11.1 Xception Convolutional Neural Network (CNN) has been widely used to deal with vision-based tasks. Different networks may share similar sets of feature extraction layers, which are referred to as the backbone. There are some frequently used backbones, such as AlexNet [80] and VGG16/19 [81]. In this study, Xception [82] is selected as the backbone. Xception is a building block for deep nets developed by Google, which focus on the efficiency of convolution neural network by introducing the depth-wise separable convolutions. In other words, depth-wise separable convolution means convolution kernel is performed for each channel independently to extract spatial information and features. It consists of two steps: point-wise convolution and depth-wise convolution. As shown in Figure 10, 1x1 convolutions are applied to input to reduce the dimension first, and then n x n convolutions are applied to each channel to conduct depth-wise convolution. The extracted features are stacked to pass to the next layer.

Figure 10. Depth-wise separable convolution

11.2 DeepLabV3+ DeeplabV3+ is a powerful semantic segmentation module developed by Google [83], it utilizes an encoder-decoder architecture with Atrous spatial pyramid pooling (ASPP).

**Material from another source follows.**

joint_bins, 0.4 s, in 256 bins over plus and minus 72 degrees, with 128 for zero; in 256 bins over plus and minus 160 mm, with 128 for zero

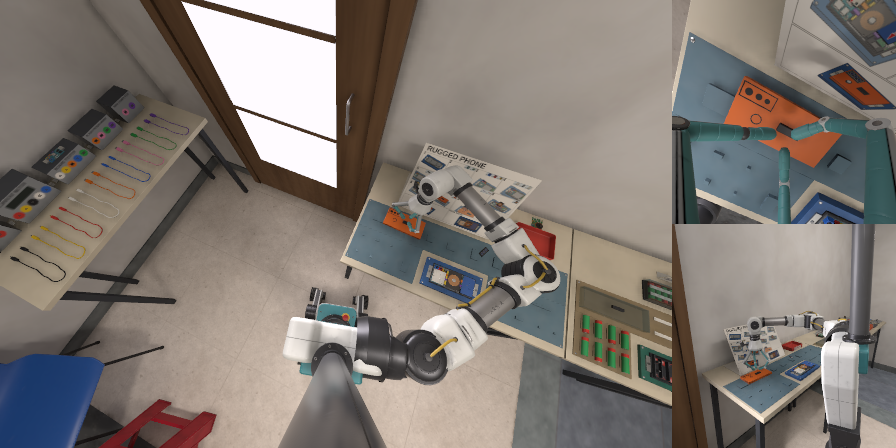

ASPP is able to encode multi-scale contextual information. ASPP is Atrous convolution based spatial pyramid pooling. The top part of Figure 11 shows the Atrous convolution process. It can be presented in equation (13).

y[j]=∑kx[j+r∗n]w[n] (13)

Where j is the location, n is the filter size, w is the filter weight, and r is the Atrous rate corresponding to the stride used to sample the input.

By utilizing the advantages of Atrous convolution and spatial pyramid pooling, ASPP is developed to robustly segment objects at multiple scales, as shown in Figure 12. The encoderdecoder architecture of DeepLab V3+ enables the location/spatial information to be discovered. In the encoder stage, ASPP is used to extract the local features, and the output of the encoder stage has a much smaller spatial resolution than input image resolution. In the decoder stage, the encoder features are upsampled and then concatenated with the corresponding low-level features extracted at the beginning. Figure 12 shows an example of encoder-decoder architecture.